Tarım sessizce yeniden şekilleniyor

YAYINLAMA: | GÜNCELLEME:
Tarım sessizce yeniden şekilleniyor

Tarımda bazı aylar vardır; hasat rakamı açıklamaz, rekolte ilan etmez ama sezonun kaderini fısıldar. Kasım ayı tam da böyle bir eşiktir. Toprak Mahsulleri Ofisi’nin Kasım 2025 Fenolojik Değerlendirme Raporu, 2025/26 tarım sezonunun daha başında hangi risklerle ilerlediğini ve üreticinin hangi refleksleri geliştirdiğini açık biçimde ortaya koyuyor.

Özetle: Yağış yetersiz, ekilişler gecikmeli, ürün tercihi değişiyor. Ve bütün bu tablo, iklim değişikliğinin artık istisna değil “yeni normal” olduğunu bir kez daha hatırlatıyor.

Yağışlar Alarm Veriyor!

Kasım 2025’te Türkiye genelinde ortalama yağış 33,4 mm olarak gerçekleşti. Bu rakam, uzun yıllar kasım normali olan 58,3 mm’nin yüzde 43 altında, geçen yılın aynı ayına göre ise yüzde 39 daha düşük. Özellikle Karadeniz Bölgesi’nde yağışlar normaline göre yüzde 59 azaldı; Rize ve Artvin son 65 yılın en düşük kasım yağışını aldı. Buna karşın Marmara ve Ege’de yer yer normallerin üzerinde gerçekleşen yağışlar, ülke geneline yayılan kuraklık gerçeğini değiştirmeye yetmedi.

Artık Meseleyi Daraltmanın Anlamı Yok!

Kasım 2025 tarladan gelen bir “fenolojik rapor” değildir sadece; bu belge, Ülkemizin iklim çağında nasıl bir jeopolitik risk alanına girdiğinin sessiz ilanıdır.

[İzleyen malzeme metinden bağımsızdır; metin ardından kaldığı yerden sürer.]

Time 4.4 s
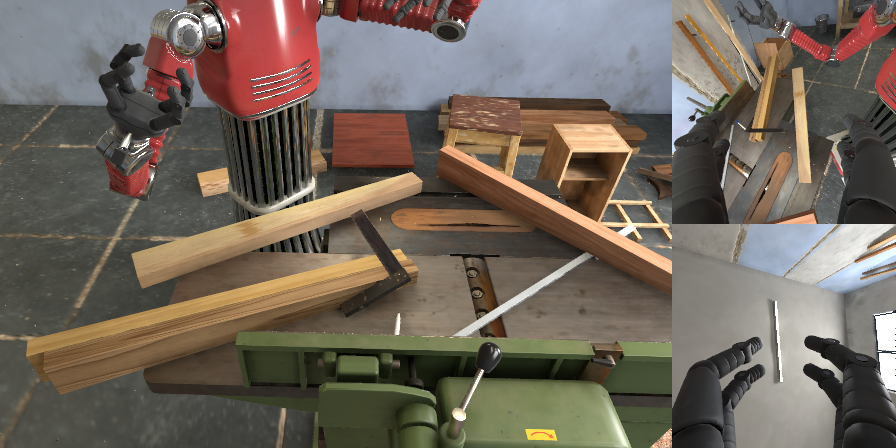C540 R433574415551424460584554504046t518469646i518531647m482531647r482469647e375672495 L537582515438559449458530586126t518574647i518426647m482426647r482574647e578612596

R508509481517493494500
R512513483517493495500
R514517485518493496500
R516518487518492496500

Yağış eksikliği, geciken ekilişler, ürün tercihlerindeki kayma… Bunların her biri teknik birer tarım başlığı gibi okunabilir. Ama bu okuma eksik kalır. Çünkü iklim artık yalnızca meteoroloji konusu değil; gıda, su ve güç ilişkilerinin yeni cephesidir.

Bugün savaşlar enerji üzerinden okunuyorsa, yarın gıda üzerinden okunacaktır. Ve o yarın, sandığımızdan daha yakındır.

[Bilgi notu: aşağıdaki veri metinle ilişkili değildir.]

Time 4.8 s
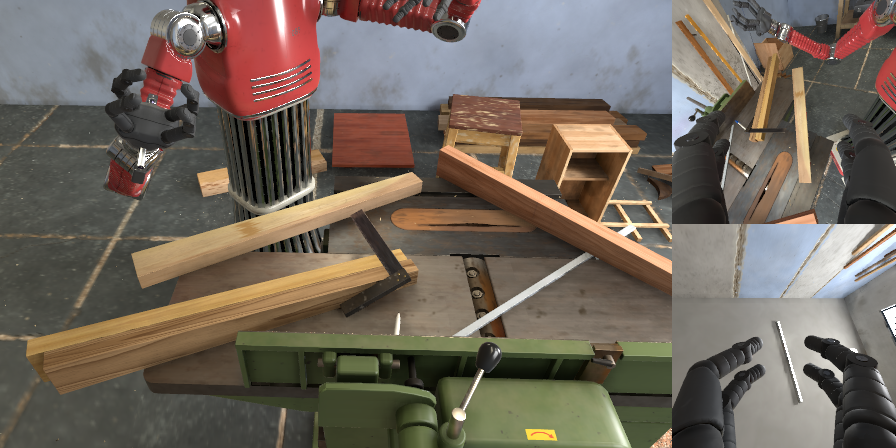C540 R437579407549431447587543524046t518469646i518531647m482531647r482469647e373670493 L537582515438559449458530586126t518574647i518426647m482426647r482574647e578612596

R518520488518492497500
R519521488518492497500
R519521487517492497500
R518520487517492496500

Kasım 2025 verileri bize şunu söylüyor: Ülkemiz küresel iklim değişikliğinin “yüksek riskli ülkeler” ligindedir. Yağışlar düşüyor, su yılı açığı büyüyor, tarım daha sezon başında savunmaya geçiyor.

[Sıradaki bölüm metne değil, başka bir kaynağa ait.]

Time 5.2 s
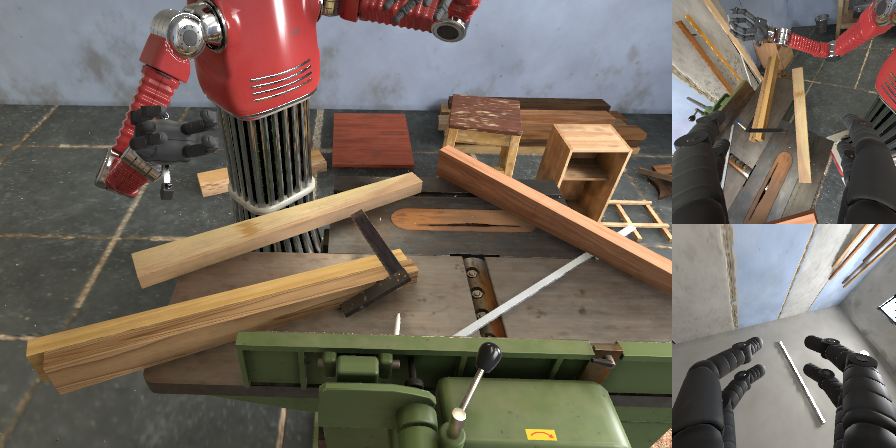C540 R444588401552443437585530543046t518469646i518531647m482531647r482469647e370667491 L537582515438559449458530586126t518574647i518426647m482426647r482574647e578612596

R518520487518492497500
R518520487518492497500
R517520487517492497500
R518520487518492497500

Bu tabloyu sadece “mevsim normali” diyerek geçemeyiz. Çünkü küresel ölçekte yaşanan her kuraklık, tahıl ticaretini yeniden şekillendiriyor. Karadeniz havzasında yaşanan her üretim dalgalanması, Orta Doğu ve Kuzey Afrika’da siyasi istikrarsızlığı tetikliyor. Afrika’da ekmek fiyatı artınca, Avrupa sınırları zorlanıyor. Ülkemiz tam bu hattın ortasında duruyor.

Yani anlatmak istediğim mesele şu: Ülkemizde tarlada çıkış zayıfsa, bu sadece çiftçinin sorunu değildir; Türkiye’nin pazarlık gücü zayıflıyor demektir.

Raporun belki de en kritik kısmı, ürün tercihlerindeki değişim. Kuraklık ve su kısıtı, üreticiyi hızla daha dayanıklı ürünlere yöneltiyor:

Arpa ekilişleri, İç Anadolu ve Güneydoğu’da yüzde 10-15 artmış durumda.

Makarnalık buğdaydan ekmeklik buğdaya belirgin bir geçiş var.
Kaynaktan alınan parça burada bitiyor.